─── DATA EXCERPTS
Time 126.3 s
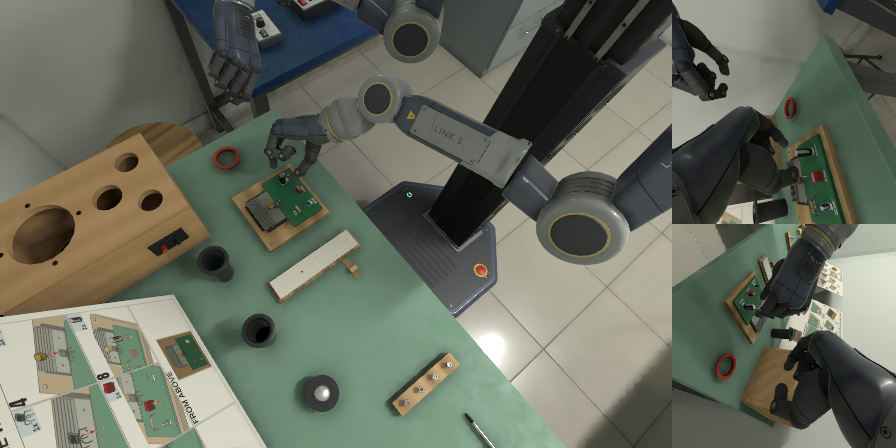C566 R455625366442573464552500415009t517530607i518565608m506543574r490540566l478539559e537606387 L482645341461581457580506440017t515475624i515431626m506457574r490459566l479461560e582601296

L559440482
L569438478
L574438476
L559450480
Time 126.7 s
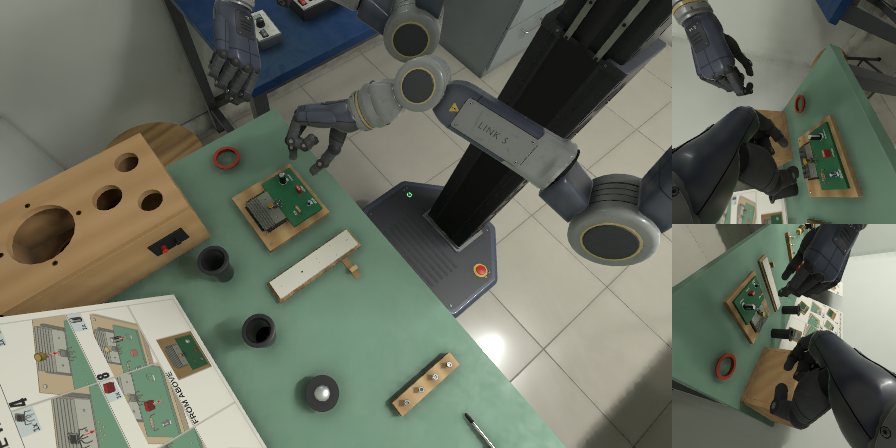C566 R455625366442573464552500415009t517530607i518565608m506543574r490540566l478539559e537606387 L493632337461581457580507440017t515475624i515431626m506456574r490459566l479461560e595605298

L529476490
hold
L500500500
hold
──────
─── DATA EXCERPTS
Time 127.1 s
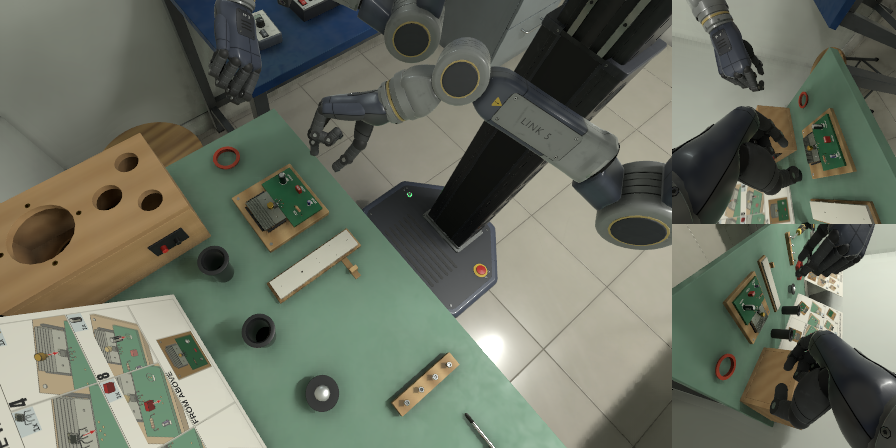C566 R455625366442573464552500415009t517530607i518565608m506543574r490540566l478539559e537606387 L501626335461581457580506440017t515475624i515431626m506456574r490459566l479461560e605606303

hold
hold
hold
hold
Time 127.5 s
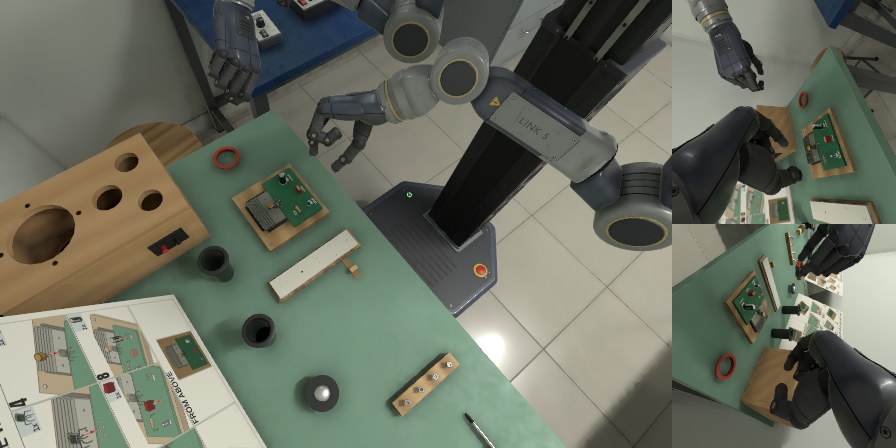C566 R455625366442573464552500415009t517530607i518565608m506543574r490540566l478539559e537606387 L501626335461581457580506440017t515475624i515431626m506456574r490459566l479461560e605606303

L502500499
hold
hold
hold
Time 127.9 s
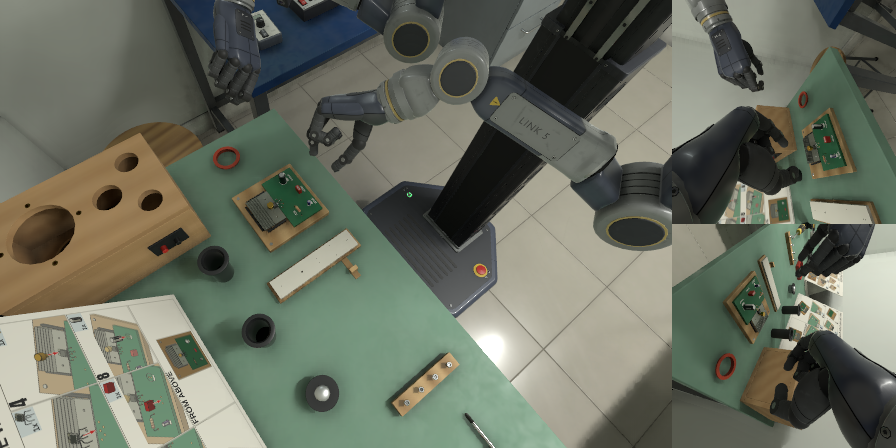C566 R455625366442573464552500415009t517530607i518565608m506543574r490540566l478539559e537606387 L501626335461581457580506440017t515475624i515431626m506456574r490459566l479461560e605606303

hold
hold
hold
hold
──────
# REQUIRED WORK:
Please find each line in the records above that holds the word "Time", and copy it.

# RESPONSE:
Time 126.3 s
Time 126.7 s
Time 127.1 s
Time 127.5 s
Time 127.9 s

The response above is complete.